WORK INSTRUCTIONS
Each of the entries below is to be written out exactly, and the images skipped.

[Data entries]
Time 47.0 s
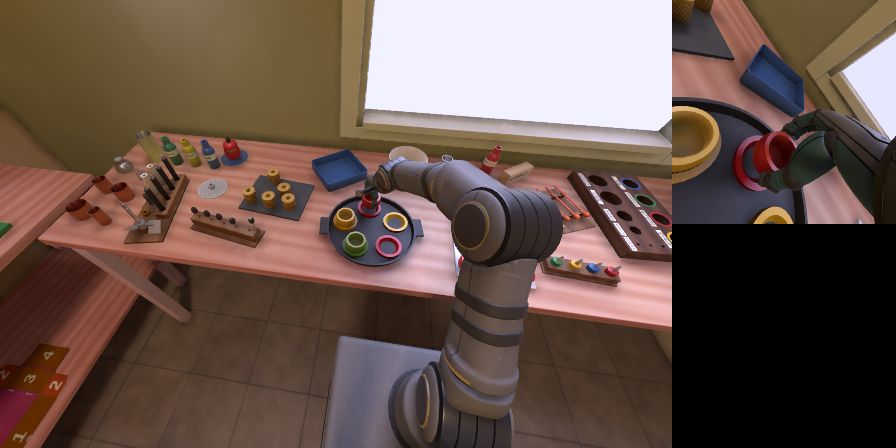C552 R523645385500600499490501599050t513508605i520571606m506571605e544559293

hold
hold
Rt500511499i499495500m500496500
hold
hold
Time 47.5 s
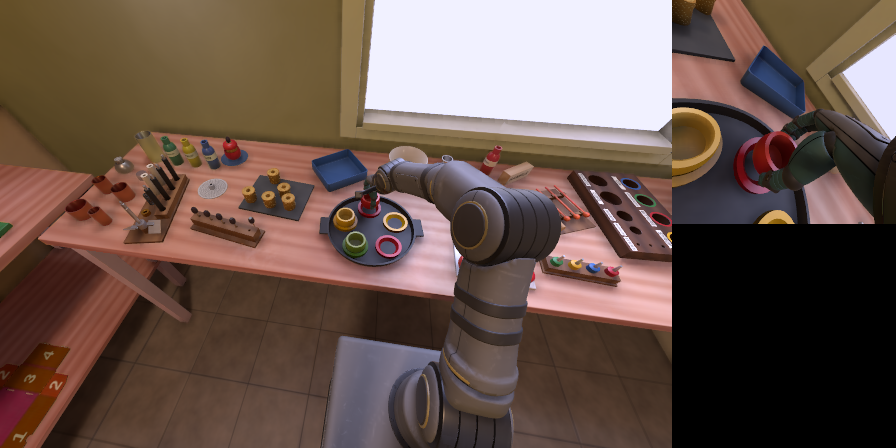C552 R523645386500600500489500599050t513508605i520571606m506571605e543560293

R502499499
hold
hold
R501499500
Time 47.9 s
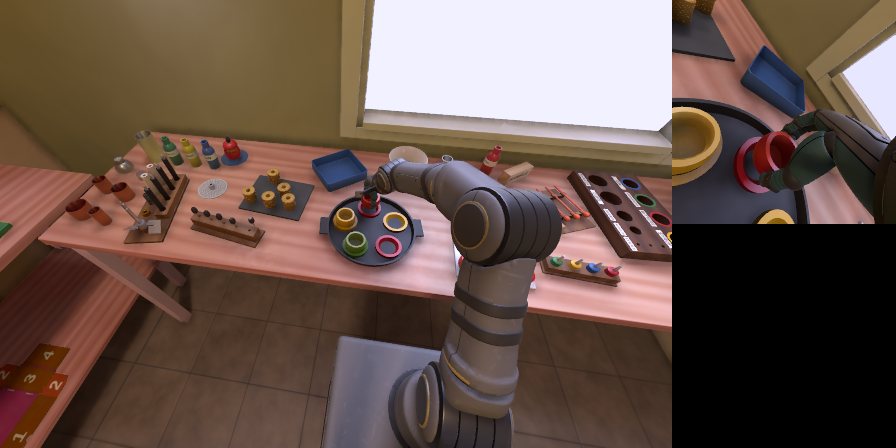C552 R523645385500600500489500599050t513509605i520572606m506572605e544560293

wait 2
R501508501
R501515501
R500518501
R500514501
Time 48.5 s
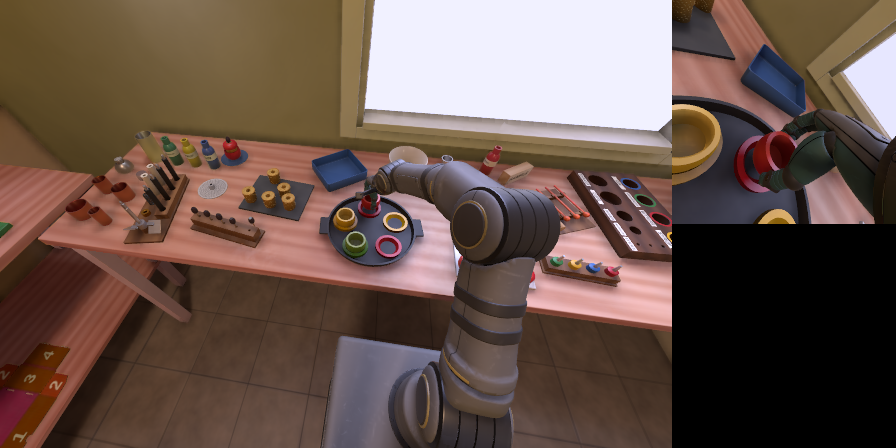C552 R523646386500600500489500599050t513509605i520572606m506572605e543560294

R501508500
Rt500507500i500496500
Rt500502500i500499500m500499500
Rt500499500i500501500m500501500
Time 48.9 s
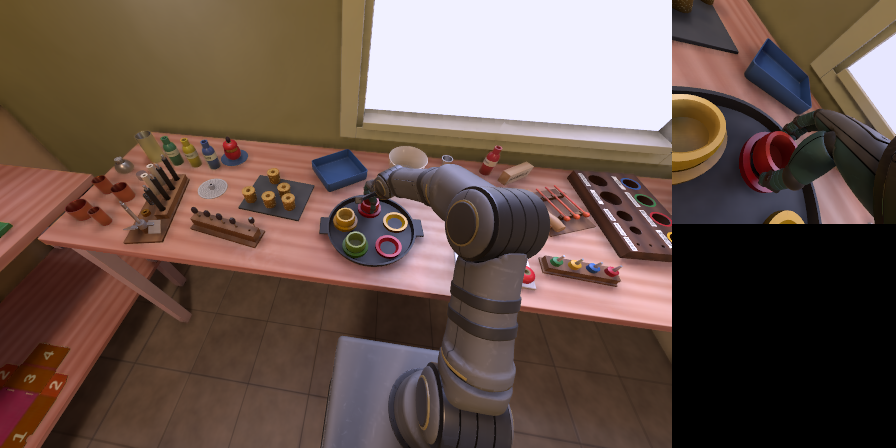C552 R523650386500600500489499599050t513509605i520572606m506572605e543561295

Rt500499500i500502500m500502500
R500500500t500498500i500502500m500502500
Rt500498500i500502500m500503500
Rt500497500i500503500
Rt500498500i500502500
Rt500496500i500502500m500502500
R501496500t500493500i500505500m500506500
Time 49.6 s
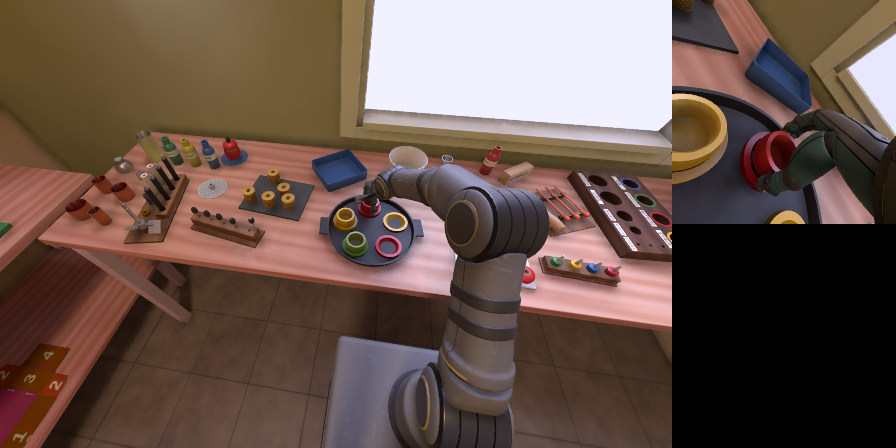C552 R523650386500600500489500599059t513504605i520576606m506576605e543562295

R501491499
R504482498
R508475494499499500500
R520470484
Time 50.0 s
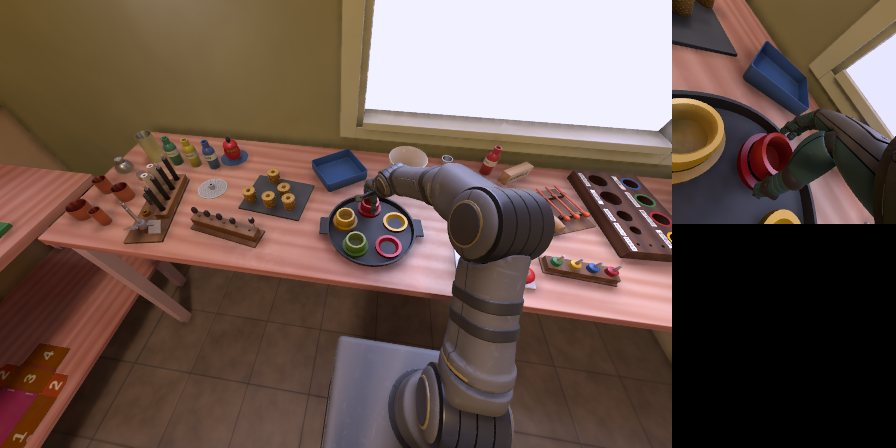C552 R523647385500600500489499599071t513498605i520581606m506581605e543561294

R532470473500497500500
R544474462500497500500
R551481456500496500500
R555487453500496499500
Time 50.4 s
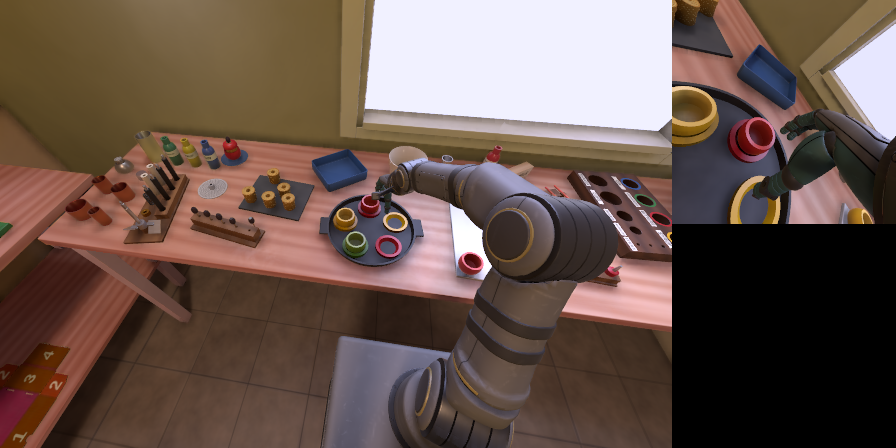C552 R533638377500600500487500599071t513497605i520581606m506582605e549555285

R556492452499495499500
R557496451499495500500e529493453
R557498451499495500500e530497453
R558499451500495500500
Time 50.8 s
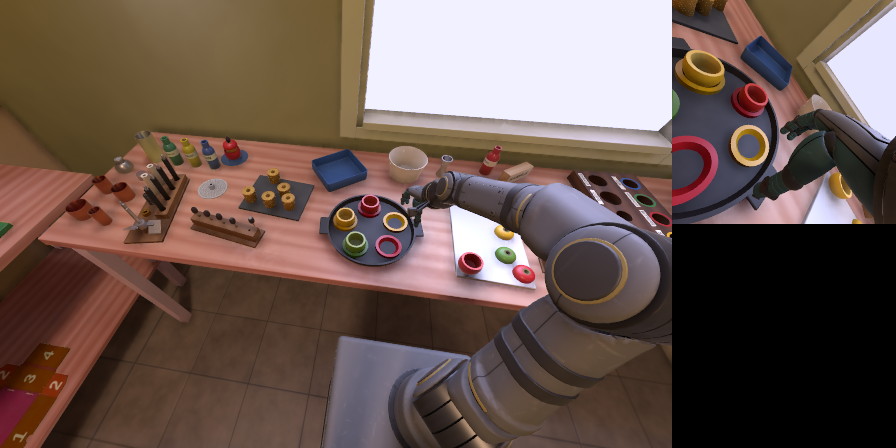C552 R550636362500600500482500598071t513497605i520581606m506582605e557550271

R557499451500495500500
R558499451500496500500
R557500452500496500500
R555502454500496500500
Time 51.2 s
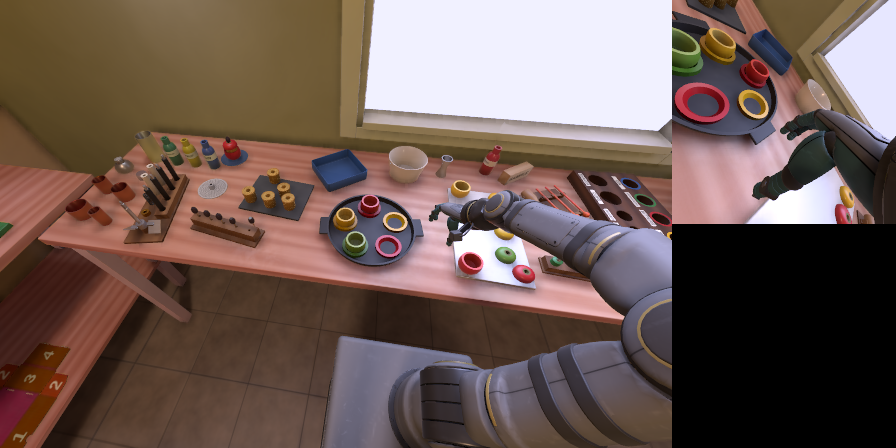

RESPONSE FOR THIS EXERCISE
Time 47.0 s
C552 R523645385500600499490501599050t513508605i520571606m506571605e544559293

hold
hold
Rt500511499i499495500m500496500
hold
hold
Time 47.5 s
C552 R523645386500600500489500599050t513508605i520571606m506571605e543560293

R502499499
hold
hold
R501499500
Time 47.9 s
C552 R523645385500600500489500599050t513509605i520572606m506572605e544560293

wait 2
R501508501
R501515501
R500518501
R500514501
Time 48.5 s
C552 R523646386500600500489500599050t513509605i520572606m506572605e543560294

R501508500
Rt500507500i500496500
Rt500502500i500499500m500499500
Rt500499500i500501500m500501500
Time 48.9 s
C552 R523650386500600500489499599050t513509605i520572606m506572605e543561295

Rt500499500i500502500m500502500
R500500500t500498500i500502500m500502500
Rt500498500i500502500m500503500
Rt500497500i500503500
Rt500498500i500502500
Rt500496500i500502500m500502500
R501496500t500493500i500505500m500506500
Time 49.6 s
C552 R523650386500600500489500599059t513504605i520576606m506576605e543562295

R501491499
R504482498
R508475494499499500500
R520470484
Time 50.0 s
C552 R523647385500600500489499599071t513498605i520581606m506581605e543561294

R532470473500497500500
R544474462500497500500
R551481456500496500500
R555487453500496499500
Time 50.4 s
C552 R533638377500600500487500599071t513497605i520581606m506582605e549555285

R556492452499495499500
R557496451499495500500e529493453
R557498451499495500500e530497453
R558499451500495500500
Time 50.8 s
C552 R550636362500600500482500598071t513497605i520581606m506582605e557550271

R557499451500495500500
R558499451500496500500
R557500452500496500500
R555502454500496500500
Time 51.2 s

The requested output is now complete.